Certified Jenkins Engineer

Pipeline Enhancement and Caching

Demo Invalidate Cache

In this guide, we’ll walk through how to automatically invalidate and recreate your build cache in Jenkins whenever package-lock.json changes. Leveraging the Job Cache Plugin’s cacheValidityDecidingFile option ensures that any update to your dependencies triggers a fresh cache, keeping your builds both fast and reliable.

Prerequisites

  • A Jenkins instance with the Job Cache Plugin installed
  • A Git repository named solar-system checked out on your Jenkins agent
  • Node.js and npm configured on the build agent

1. Install a New Dependency

First, switch to the solar-system repository on your local machine or CI checkout:

cd ~/solar-system

Then install the localtunnel package:

npm install localtunnel

This updates both package.json and package-lock.json:

➜ npm install localtunnel
added 7 packages, and audited 366 packages in 2s
45 packages are looking for funding
run `npm fund` for details
10 vulnerabilities (1 low, 4 moderate, 5 high)

Note

Changing or adding a dependency always modifies package-lock.json. We’ll use this file’s hash to decide cache validity.

Commit and push your changes to trigger the Jenkins pipeline:

git add package.json package-lock.json
git commit -m "Add localtunnel dependency"
git push origin feature/advanced-demo

2. Observe Cache Invalidation in Jenkins

Navigate to your Jenkins job’s Installing Dependencies stage for build #19, and search the logs for “cache”:

The image shows a Jenkins pipeline interface for a project in the "Gitea-Organization" with stages like "Installing Dependencies," "Dependency Scanning," "Unit Testing," and more. It includes details about the branch, commit, and specific tasks within the pipeline.

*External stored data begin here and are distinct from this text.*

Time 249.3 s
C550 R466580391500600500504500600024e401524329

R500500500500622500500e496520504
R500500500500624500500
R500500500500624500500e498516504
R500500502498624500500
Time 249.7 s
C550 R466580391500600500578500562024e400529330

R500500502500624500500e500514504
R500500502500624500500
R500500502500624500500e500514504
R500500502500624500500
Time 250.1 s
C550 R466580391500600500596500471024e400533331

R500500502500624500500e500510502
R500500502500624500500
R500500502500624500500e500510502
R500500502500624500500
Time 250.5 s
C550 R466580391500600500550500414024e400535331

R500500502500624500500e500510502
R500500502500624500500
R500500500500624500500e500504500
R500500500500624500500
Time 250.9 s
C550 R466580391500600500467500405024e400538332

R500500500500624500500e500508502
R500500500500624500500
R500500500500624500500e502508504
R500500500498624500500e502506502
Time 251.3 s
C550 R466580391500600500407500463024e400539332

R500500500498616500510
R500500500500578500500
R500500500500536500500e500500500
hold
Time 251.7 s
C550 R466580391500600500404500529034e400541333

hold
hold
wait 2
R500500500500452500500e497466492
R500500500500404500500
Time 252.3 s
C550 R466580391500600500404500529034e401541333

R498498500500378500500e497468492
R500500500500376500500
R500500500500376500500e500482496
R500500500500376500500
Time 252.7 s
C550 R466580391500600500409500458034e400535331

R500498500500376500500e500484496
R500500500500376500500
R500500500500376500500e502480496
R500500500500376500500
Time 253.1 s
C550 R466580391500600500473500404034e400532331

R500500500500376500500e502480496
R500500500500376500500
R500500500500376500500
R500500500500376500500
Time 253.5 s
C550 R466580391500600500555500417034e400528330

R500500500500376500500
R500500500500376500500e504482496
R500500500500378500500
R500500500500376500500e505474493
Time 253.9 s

Build #19 Logs (Cache Miss)

17:06:25 [Pipeline] sh
17:06:25 + node -v
17:06:27 [Pipeline] sh
17:06:27 + npm install --no-audit
17:06:27 added 7 packages in 2s
17:06:27 45 packages are looking for funding
               run `npm fund` for details
17:06:30 [Pipeline] stash
17:06:30 Stashed 5131 file(s)
17:06:30 [Pipeline] }

Because package-lock.json changed, the Job Cache Plugin calculates a new hash, decides the existing cache is outdated, skips the restore, and then stashes all files to create a fresh cache.

Prior Build (Cache Hit)

node -v
v22.6.0
npm install --no-audit
# up-to-date (restored from cache)

Cache Invalidation Details

17:06:30 cacheValidityDecidingFile(s) - actual file(s): /var/lib/jenkins/workspace/solar-system_feature_advanced-demo/package-lock.json
17:06:30 hash does not match - cache outdated
17:06:32 Creating cache...
17:06:32 got hash 5a1549c4b8a6882fddf4b8ef16c2 for cacheValidityDecidingFile
17:06:32 Cache created in 2179ms

The image shows a console output from a Jenkins job, displaying logs related to caching and package installation processes. The word "cache" is highlighted multiple times throughout the text.

3. Cache Behavior Comparison

ScenarioCache RestoredAction Taken
package-lock.json unchangedYes (cache hit)Skip install, restore cache
package-lock.json modifiedNo (cache miss)Reinstall & stash new cache

Conclusion

By configuring the Job Cache Plugin’s cacheValidityDecidingFile to point at package-lock.json, Jenkins automatically invalidates the cache whenever your dependencies change. This ensures that you always rebuild on the latest set of packages, while still benefiting from caching on subsequent runs.